In 1904, Russia and Japan fought a brief war over Korea that cost both sides dearly. A year later, when they accepted American mediation to end their dispute, President Theodore Roosevelt convened a peace conference in New Hampshire. The Portsmouth Agreement settled a minor conflict, but nevertheless startled the great powers of the day. It boldly announced Washington’s emergence as an international mediator and a serious player in Far Eastern diplomacy. Something very similar took place last week when China secretly brokered a rapprochement between Saudi Arabia and Iran.
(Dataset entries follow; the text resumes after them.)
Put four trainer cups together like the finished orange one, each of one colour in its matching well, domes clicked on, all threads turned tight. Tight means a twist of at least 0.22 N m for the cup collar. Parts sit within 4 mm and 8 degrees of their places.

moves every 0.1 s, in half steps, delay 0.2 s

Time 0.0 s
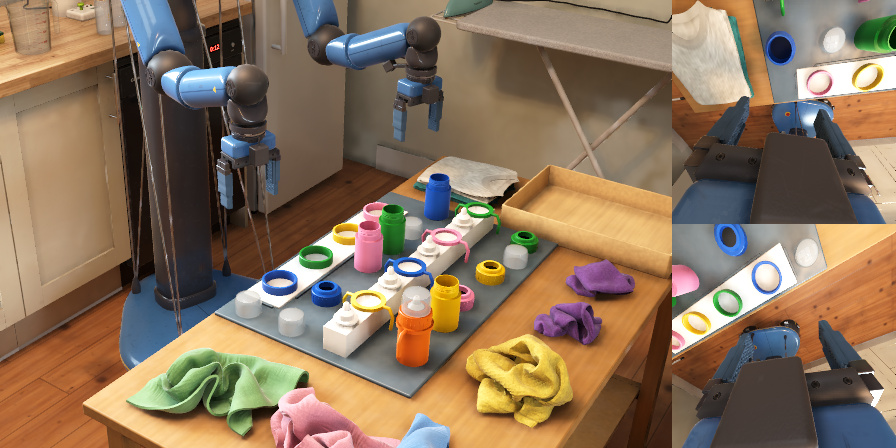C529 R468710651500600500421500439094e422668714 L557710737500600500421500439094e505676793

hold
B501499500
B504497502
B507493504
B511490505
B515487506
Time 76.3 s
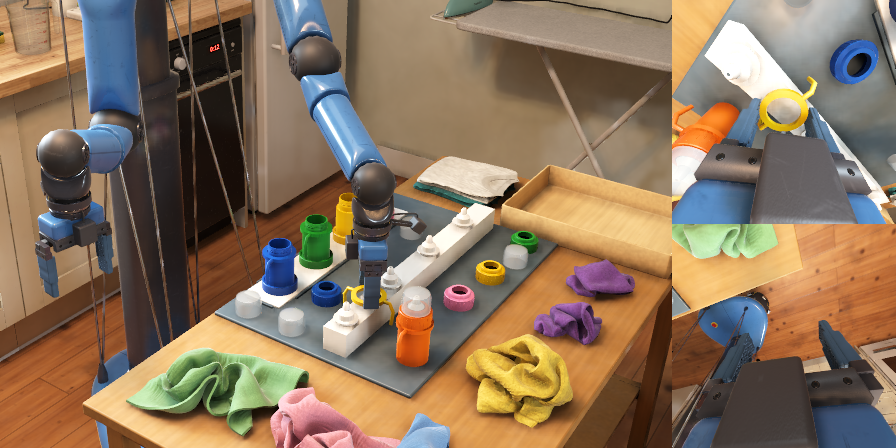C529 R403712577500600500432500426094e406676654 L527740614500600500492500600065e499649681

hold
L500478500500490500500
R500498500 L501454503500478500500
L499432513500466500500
Seven years ago, an Iranian mob stormed and burned part of the Saudi embassy in Tehran. In response, Saudi Arabia broke off diplomatic relations. Last week, these two neighbors agreed to reopen their respective embassies. This news is neither unusual nor surprising as even hostile neighbors normally maintain diplomatic relations and negotiations between Tehran and Riyadh to improve their relations had been underway for the past two years. The United States was aware of and did not object to these discussions, but it was China that brought them to a conclusion.

Both sides had something to gain. Saudi Arabia hoped to end the civil war in Yemen, which it has long regarded as a drain on its budget and a threat to national security. The current ceasefire in Yemen is holding and Riyadh would like Iran’s help in keeping it that way. Long isolated by Western sanctions, Iran has welcomed the recent renewal of diplomatic ties with Kuwait and the UAE. Tehran hoped to further reduce its isolation with improved ties to Riyadh and perhaps even deter Saudi Arabia from any rapprochement with Israel.

Relations Restored

What Saudi Iranian rapprochement will mean for the Middle East remains to be seen. It does nothing to resolve the local grievances and elite ambitions that drive Yemen’s civil war, but it may prolong the ceasefire. Iran is unlikely to alter its strategic hostility to the United States and Israel, but it may limit its aid to Yemen’s Houthi rebels. Saudi Arabia is not likely to lose its fear of a nuclear armed Iran or accept Iranian interference in Yemeni politics, but it may lift the blockade of Yemeni ports. Both Saudi Arabia and Iran may now find it easier to formally join the BRICS group of nations along with Brazil, Russia, India, China, and South Africa.

Much about these negotiations was not new. It was not the first time one of America’s friends in the Middle East concluded that it would be better to keep Washington in the dark about its diplomatic dealings. Israel and the Palestinians began their direct negotiations in the remote Norwegian capital precisely to avoid American attention. The Oslo Accords blossomed, and the Israeli American relationship survived.

Nor is this the first time Saudi Arabia has conducted clandestine negotiations with China. During the Iran-Iraq war, Saudi Arabia felt threatened by Iranian ballistic missiles, When the United States refused to supply Riyadh with similar weapons, the Saudis quietly turned to China. Washington was outraged, but the Chinese East Wind ballistic missiles have been deployed, maintained, and upgraded in Saudi Arabia for 40 years. The Saudi-American relationship survived.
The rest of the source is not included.